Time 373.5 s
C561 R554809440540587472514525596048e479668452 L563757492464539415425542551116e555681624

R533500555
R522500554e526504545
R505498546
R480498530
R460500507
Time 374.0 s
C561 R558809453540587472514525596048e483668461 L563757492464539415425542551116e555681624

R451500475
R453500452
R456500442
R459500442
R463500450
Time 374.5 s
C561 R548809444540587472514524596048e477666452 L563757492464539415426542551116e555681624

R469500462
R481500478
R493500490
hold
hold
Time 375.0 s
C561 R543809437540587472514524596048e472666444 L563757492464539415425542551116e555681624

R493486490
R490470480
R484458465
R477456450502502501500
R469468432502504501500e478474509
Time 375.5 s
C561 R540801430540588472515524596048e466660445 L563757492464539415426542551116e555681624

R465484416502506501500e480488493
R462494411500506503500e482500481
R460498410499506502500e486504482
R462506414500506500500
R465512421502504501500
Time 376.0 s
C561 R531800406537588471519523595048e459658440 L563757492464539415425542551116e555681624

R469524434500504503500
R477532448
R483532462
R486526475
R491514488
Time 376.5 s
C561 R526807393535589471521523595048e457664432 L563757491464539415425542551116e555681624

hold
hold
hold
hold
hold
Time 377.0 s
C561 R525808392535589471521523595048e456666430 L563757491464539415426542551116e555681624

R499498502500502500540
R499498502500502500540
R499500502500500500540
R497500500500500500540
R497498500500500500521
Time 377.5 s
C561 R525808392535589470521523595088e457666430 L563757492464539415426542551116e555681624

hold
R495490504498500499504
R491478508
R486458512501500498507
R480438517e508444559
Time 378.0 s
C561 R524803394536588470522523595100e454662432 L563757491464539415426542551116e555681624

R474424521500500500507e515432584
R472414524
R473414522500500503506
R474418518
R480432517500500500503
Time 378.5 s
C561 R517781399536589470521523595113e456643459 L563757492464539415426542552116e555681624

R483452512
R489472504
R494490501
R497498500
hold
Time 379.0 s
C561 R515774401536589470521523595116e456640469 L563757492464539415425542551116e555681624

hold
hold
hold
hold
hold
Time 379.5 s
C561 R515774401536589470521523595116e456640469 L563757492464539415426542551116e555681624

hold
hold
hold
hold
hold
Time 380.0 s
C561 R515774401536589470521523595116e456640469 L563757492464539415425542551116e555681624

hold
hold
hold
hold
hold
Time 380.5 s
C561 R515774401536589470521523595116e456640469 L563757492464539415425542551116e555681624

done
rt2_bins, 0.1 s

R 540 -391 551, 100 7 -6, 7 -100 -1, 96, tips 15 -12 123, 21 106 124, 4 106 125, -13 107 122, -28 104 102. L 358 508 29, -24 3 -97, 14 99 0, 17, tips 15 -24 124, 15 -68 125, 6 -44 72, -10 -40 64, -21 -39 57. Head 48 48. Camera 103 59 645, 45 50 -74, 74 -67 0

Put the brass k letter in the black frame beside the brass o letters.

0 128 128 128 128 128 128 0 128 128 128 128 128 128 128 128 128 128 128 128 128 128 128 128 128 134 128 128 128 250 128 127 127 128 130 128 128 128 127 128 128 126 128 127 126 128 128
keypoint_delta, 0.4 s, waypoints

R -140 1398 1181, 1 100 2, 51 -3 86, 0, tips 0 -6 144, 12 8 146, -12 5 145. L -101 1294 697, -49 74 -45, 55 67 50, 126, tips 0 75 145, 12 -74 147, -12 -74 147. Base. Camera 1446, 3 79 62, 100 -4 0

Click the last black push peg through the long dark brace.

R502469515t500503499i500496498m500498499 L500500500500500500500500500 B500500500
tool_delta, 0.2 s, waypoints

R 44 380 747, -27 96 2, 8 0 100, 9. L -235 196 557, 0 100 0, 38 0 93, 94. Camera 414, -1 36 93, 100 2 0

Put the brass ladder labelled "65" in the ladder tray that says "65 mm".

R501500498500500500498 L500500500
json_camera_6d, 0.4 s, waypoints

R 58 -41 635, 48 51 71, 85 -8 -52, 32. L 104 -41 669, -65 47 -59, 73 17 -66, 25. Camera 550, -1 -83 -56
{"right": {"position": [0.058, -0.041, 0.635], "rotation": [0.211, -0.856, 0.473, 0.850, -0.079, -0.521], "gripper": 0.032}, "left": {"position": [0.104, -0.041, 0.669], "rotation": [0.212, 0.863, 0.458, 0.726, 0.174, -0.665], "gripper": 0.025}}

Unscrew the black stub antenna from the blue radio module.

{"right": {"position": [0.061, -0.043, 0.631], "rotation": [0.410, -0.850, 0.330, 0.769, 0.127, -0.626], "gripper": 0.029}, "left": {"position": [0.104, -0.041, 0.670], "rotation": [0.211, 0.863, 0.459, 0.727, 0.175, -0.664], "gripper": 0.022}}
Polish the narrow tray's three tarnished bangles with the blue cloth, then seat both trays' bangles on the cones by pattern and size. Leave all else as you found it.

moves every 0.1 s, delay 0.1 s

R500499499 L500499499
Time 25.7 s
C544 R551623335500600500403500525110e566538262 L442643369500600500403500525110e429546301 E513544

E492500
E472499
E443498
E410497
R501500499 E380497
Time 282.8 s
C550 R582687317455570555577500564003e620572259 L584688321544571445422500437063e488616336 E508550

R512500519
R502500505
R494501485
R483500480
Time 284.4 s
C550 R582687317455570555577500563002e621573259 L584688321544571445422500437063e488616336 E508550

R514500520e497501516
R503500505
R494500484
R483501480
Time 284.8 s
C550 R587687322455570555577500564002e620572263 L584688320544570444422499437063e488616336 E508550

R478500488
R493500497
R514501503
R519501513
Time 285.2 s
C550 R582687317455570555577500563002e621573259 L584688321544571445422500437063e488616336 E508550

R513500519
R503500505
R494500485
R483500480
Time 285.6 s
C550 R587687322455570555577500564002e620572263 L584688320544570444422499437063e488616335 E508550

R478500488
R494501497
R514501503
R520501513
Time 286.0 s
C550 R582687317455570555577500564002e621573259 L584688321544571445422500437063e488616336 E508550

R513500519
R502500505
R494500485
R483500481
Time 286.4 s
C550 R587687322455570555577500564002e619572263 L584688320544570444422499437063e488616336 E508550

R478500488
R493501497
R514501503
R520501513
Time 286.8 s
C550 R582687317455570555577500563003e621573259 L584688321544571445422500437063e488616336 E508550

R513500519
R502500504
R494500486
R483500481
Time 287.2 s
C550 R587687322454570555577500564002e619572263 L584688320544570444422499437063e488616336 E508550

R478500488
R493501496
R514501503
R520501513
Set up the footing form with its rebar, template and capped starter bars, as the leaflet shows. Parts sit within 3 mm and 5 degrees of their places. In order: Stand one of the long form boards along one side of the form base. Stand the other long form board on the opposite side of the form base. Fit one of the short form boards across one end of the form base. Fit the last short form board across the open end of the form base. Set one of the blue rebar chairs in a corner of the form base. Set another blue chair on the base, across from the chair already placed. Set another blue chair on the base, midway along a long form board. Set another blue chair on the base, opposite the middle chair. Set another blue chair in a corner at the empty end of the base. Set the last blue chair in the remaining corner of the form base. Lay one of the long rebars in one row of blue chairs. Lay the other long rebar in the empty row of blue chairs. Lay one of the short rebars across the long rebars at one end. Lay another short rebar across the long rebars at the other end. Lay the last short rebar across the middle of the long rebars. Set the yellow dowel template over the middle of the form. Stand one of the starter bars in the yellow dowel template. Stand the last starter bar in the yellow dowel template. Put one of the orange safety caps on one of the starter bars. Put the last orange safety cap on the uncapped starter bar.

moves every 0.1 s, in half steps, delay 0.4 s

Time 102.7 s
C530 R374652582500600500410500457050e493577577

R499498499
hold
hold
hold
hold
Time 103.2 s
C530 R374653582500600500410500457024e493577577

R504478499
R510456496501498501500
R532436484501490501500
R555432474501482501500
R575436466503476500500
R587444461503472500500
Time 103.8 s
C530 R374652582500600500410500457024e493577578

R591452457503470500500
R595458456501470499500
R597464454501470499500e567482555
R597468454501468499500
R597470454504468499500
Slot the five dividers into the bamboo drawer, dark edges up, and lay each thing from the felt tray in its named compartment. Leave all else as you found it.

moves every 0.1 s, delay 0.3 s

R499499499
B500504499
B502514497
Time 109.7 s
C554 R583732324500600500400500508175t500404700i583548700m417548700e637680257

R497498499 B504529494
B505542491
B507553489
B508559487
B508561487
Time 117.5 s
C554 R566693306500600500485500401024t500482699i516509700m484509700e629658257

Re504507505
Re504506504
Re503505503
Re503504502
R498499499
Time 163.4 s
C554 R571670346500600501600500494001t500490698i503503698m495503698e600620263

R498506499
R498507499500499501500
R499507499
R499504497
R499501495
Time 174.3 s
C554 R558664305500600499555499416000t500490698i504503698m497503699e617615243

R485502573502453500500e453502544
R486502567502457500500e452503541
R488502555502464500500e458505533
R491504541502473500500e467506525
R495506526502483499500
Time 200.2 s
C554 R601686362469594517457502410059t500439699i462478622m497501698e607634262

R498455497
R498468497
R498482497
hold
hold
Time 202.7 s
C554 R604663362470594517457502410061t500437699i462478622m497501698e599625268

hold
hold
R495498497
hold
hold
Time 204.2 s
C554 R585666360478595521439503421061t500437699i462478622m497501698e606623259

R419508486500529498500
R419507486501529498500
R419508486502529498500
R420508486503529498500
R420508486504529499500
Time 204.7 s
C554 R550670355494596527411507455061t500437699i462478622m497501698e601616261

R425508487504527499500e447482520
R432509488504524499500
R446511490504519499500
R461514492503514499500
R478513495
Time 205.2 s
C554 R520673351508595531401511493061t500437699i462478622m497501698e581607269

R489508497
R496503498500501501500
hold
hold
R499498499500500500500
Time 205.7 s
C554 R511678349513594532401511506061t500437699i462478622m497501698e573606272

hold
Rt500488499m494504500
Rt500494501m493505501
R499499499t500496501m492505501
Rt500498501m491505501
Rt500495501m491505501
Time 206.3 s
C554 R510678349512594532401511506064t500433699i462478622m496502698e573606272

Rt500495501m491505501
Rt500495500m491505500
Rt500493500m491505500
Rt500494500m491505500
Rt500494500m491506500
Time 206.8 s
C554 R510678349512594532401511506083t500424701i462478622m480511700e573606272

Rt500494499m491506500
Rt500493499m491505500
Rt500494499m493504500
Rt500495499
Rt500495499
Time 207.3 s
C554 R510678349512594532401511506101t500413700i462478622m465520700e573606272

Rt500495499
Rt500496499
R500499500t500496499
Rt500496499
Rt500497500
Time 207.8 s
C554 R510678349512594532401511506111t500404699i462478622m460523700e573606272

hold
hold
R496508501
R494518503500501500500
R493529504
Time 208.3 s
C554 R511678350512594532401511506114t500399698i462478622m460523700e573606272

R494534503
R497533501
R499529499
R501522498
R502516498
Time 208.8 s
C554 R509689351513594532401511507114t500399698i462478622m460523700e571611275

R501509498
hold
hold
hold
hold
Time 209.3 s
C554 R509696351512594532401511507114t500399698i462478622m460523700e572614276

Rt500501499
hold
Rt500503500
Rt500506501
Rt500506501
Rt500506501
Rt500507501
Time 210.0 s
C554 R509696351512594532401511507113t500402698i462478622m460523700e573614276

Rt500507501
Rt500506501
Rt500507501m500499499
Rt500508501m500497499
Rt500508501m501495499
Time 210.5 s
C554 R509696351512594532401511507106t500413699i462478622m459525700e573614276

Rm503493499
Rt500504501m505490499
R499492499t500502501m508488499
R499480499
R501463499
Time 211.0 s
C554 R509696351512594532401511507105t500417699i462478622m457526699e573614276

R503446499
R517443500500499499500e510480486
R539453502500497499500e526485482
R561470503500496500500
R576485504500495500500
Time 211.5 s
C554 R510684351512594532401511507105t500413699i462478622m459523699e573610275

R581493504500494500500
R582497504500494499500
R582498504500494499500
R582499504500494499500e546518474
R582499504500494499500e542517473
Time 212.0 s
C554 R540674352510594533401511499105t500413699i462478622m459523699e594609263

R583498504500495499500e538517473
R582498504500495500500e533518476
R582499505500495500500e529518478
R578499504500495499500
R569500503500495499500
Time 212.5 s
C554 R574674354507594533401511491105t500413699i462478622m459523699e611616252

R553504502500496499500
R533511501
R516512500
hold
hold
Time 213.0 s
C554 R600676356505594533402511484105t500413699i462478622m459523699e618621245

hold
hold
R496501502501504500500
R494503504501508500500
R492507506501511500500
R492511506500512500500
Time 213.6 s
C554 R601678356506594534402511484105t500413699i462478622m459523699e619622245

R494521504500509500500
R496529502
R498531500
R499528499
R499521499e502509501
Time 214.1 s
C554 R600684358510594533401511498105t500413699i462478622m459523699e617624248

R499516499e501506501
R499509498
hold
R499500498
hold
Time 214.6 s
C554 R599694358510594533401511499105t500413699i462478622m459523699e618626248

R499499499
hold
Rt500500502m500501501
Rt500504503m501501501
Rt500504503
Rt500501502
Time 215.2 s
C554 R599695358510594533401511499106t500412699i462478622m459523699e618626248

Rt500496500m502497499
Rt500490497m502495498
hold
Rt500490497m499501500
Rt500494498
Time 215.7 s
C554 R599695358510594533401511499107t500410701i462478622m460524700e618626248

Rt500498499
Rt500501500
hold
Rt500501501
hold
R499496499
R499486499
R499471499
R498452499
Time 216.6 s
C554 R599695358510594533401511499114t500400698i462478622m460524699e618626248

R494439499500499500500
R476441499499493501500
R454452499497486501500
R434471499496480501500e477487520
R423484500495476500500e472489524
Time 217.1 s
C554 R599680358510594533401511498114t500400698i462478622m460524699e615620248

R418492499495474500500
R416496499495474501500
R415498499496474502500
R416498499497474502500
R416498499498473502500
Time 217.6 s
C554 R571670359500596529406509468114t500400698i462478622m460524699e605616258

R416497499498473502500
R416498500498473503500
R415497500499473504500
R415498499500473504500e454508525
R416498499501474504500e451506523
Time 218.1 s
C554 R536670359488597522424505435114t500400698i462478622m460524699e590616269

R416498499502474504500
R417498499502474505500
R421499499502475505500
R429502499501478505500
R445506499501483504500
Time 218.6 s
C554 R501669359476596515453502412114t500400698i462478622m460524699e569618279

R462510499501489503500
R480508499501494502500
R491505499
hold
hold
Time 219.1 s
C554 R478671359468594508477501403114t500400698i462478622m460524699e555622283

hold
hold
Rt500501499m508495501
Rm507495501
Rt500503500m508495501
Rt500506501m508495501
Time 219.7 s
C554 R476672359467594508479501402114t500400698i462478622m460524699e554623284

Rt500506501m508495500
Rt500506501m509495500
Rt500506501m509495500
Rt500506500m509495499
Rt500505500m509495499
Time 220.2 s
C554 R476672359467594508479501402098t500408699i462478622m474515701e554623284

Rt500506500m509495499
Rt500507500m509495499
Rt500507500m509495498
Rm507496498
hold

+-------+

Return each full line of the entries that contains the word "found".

Polish the narrow tray's three tarnished bangles with the blue cloth, then seat both trays' bangles on the cones by pattern and size. Leave all else as you found it.
Slot the five dividers into the bamboo drawer, dark edges up, and lay each thing from the felt tray in its named compartment. Leave all else as you found it.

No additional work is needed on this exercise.